Cine-Ween, then, we hope to be a bit of nostalgia to remind us of why this holiday has shaped us and informed us and helped us to dream certain dreams. It is a bit of newness and life as we search for those bits of garishness and fearfulness and grisly gore that we have not yet discovered. Cine-Ween is a chance to highlight new folks, new voices, and welcome back old friends. It is a chance to invite the uninitiated to come and see, knowing that for all too many, their love affair with the weird and wild in cinema started with a spooky movie. That first taste of the strange and the macabre has brought so many into the church of the silver screen and we thank it for that. It is also a chance for the devoted, the “trve kvlt” of the grim and terrible to find us and perhaps find some kindred spirits, some family in arms, and some fuel for their further journey through the dark. There will of course be a lot of horror film and TV talk, but also some literature, some seasonal adventures, a scary story or two, and some awesome conversations about why any of this matters to us.

 

More then that, I am hoping Cine-Ween is an opportunity for you to join us. My wife hates scary movies. She simply cannot and will not enjoy the experience of being afraid. Still, early in our relationship, I kind of made her watch Halloween with me. I felt like the film had been so important to me and my growing up, she needed to see it. This began a tradition for us: once every October, she allows me to subject her to one scary film. As we recalled some of those together, she reminded me of something: how often I would invite others over to share those experiences with us, so that they could participate. In fact, for me, every October is not and cannot be simply a matter of me making time every day to watch a scary movie by myself! Halloween is, at a very deep level for me, something to share. This idea then, extended beyond the holiday, is a central part of who Cinepunx is striving to be. Sharing film and art and music and culture, sharing those things that make us feel more alive, can build real and important community. To me, that community experience is almost as important as the thing itself. So, I want to invite you, loyal reader, to partipate with us, to let Cine-Ween be your in to this community. That might be, and has been for a few of you, taking this opportunity to submit your voice to enrich ours (cinepunx at gmail).

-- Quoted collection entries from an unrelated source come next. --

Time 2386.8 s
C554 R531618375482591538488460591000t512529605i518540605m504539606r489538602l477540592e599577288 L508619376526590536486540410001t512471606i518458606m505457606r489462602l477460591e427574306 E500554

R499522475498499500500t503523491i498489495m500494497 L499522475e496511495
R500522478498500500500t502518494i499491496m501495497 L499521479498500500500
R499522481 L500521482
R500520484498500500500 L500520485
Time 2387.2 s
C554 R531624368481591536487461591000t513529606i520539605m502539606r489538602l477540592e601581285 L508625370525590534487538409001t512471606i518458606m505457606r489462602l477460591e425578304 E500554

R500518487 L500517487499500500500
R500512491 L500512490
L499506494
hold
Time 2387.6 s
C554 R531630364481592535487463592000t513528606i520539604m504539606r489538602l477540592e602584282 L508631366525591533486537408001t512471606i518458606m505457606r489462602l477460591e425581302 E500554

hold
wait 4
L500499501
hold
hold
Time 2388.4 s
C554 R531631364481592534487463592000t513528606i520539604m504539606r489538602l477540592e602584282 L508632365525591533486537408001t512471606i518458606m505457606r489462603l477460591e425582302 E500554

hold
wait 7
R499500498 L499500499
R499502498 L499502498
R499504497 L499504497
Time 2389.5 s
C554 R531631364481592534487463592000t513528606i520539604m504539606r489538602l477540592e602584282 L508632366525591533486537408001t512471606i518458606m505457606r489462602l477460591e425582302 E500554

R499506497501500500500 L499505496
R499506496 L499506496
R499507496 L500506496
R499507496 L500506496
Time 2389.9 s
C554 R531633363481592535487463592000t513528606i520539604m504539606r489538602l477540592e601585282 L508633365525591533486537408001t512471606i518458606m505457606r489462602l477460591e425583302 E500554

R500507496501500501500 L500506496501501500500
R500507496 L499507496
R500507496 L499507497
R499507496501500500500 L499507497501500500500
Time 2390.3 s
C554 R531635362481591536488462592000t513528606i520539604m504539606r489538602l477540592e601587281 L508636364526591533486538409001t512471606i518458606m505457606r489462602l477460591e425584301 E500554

It might also be an opportunity to email us or talk to us on social media or invite us to come out to your event, or if you are already a big fan, to find some way to work your community into ours! Who knows what spooky and wonderful delights we will find together this season, but it will be that much better because it is together.

1 Comment

  • Matt D Snyder
    On October 1, 2018 11:54 pm 0Likes

    Very cool, on point intro brother. Looking forward to reading/hearing the rest of the stories.